One of the most senior schools officials in Brighton and Hove, Gil Sweetenham, is to retire in a fortnight’s time.
Mr Sweetenham, the strategic commissioner for planning and contracts, will leave on Friday 19 April after more than seven years with Brighton and Hove City Council.
His boss, Jo Lyons, the lead commissioner for learning and partnership, has written to schools across the area about Mr Sweetenham’s retirement.
She said: “Gil has made such a significant and positive contribution to education and children’s services in the city over the past seven years.
“I am sure you will join me over the next few weeks in saying goodbye and thank you and in wishing him a very happy and long retirement.
“I will be in touch after Easter to outline the proposals regarding reshaping of my managers team to respond to Gil’s departure.”
Mr Sweetenham, 59, leaves as new chief executive Penny Thompson reshapes the council’s most senior managers.
He will also step down as a governor at the Portslade Aldridge Community Academy (PACA).
He plans to spend his retirement with his family – he has a son, daughter and granddaughter – gardening at his home in Crowborough family and working as an interim head teacher.
Before joining the council Mr Sweetenham held three headships in Kent.
He worked on schools reorganisation in Brighton and Hove, running the central area trust under former education director David Hawker.
And more recently he has headed the Schools Futures Team, trying to find places for the growing school-age population.
He said: “I have really enjoyed it. It was the best career move I ever made coming to Brighton and Hove. It’s a fantastic place to work.
“Leading the Schools Futures Team was the most exciting period of my working life. It had some of the most consummate professionals I’ve ever worked with.”
He praised the unsung achievements of many of his colleagues in a changing political landscape at both national and local levels.

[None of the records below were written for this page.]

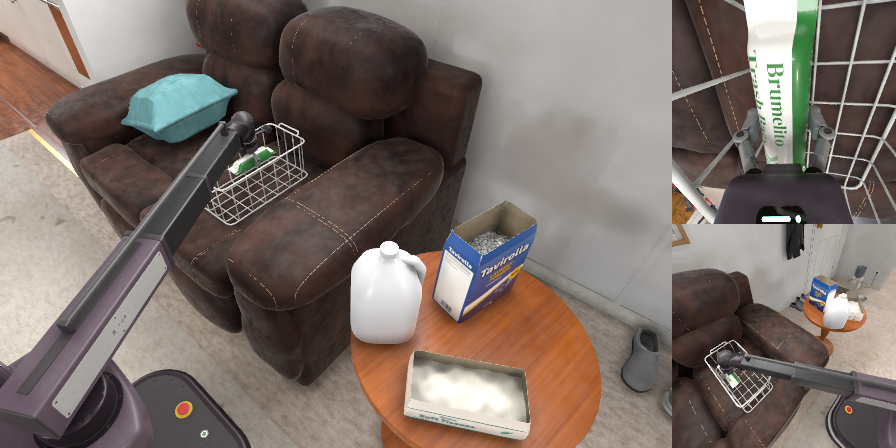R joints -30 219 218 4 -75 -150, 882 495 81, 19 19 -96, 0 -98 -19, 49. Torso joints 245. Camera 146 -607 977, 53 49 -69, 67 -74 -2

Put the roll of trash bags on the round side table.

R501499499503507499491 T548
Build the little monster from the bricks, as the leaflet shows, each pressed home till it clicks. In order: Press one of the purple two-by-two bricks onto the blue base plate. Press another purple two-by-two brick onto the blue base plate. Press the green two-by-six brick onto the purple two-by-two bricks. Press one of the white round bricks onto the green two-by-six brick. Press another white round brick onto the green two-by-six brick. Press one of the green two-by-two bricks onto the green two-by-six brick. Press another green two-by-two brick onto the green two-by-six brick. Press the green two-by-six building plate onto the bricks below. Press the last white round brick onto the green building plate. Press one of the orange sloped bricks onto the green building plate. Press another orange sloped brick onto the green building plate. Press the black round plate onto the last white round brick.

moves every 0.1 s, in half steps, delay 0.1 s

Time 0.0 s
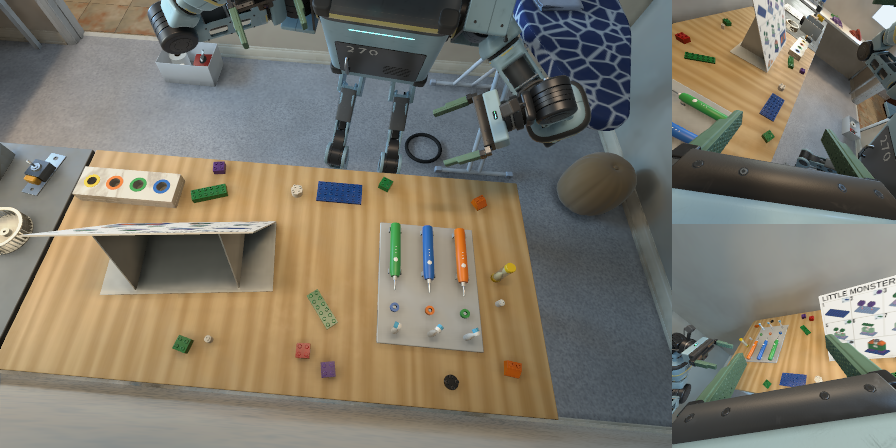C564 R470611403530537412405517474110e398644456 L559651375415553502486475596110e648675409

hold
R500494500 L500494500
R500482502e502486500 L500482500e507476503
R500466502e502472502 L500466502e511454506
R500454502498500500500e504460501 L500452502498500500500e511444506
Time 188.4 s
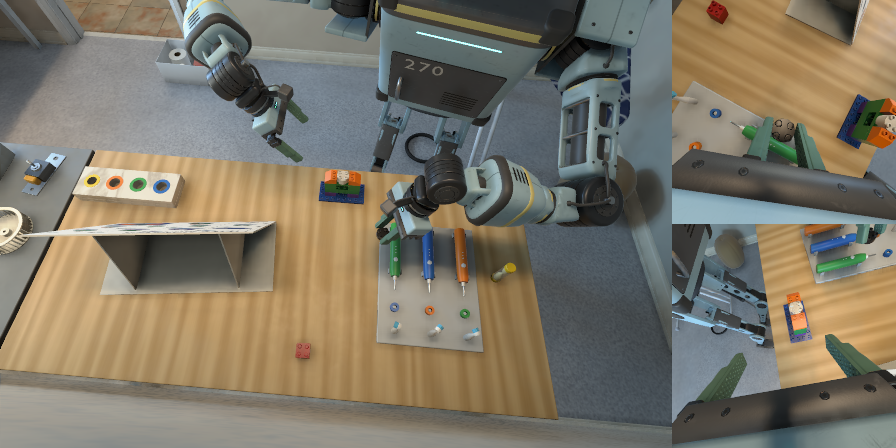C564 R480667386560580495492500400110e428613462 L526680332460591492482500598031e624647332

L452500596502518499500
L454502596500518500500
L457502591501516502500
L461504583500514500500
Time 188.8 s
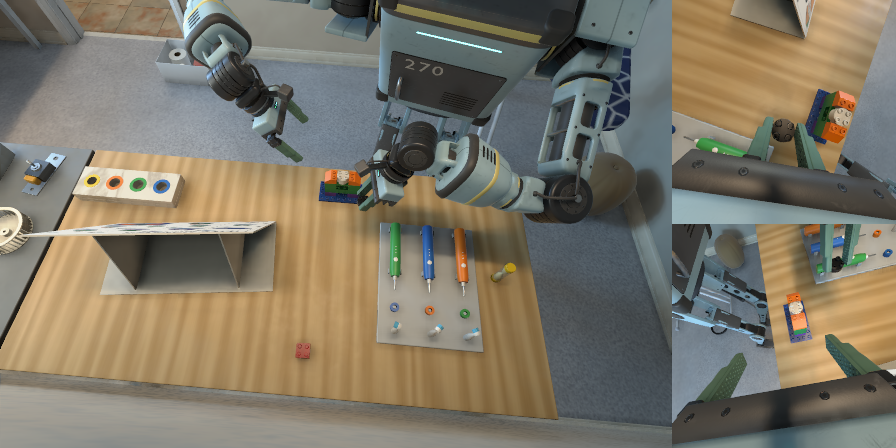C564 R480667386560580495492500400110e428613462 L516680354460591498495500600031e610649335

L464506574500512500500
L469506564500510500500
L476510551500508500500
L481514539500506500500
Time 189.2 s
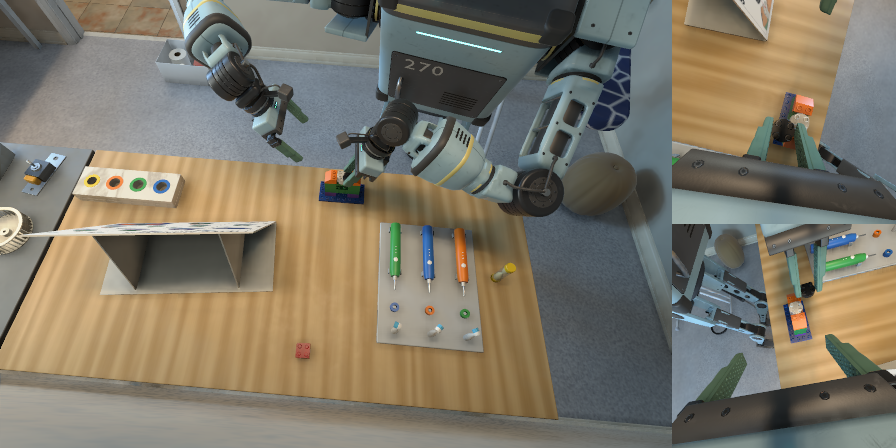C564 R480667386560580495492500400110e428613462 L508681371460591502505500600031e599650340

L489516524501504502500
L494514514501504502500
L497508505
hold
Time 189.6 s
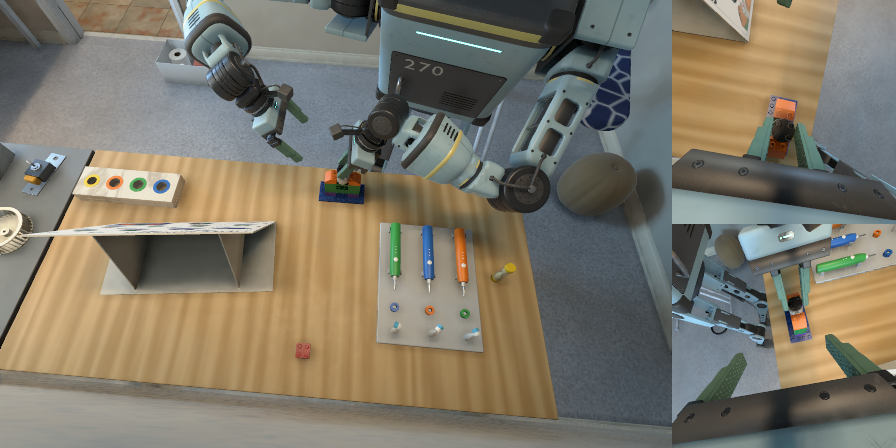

His biographical details on the PACA website say: “I went initially to university to study astrophysics and had a vague idea of becoming an astronaut.
“But with the demise of the British space programme I decided to pursue a teaching career.
“My first degree was in mathematics and education and this was followed by other qualifications culminating in my MA (Ed) towards the end of the last century.
“I entered teaching in 1978 and became a deputy head teacher three years later.
“My teaching encompassed infant, junior, secondary and adult work. I worked in schools, colleges, libraries and prisons.
“I then held three headships over a period of 18 years before being seconded to Kent LEA (local education authority) as a district development officer focusing on inclusion and collaborative work between schools.
“Following this career change I became an assistant director for Brighton and Hove.
“I have been a school governor at a primary and a secondary school and also at a therapeutic residential centre.
“My passion for education is driven by my belief in successful inclusion and equity and a belief that schools and those who work in them are too often undervalued.
“My experience has shown that true collaborative and inclusive work with children, young people and their families gives them the most important requirement of self-confidence without which education can be of little value.”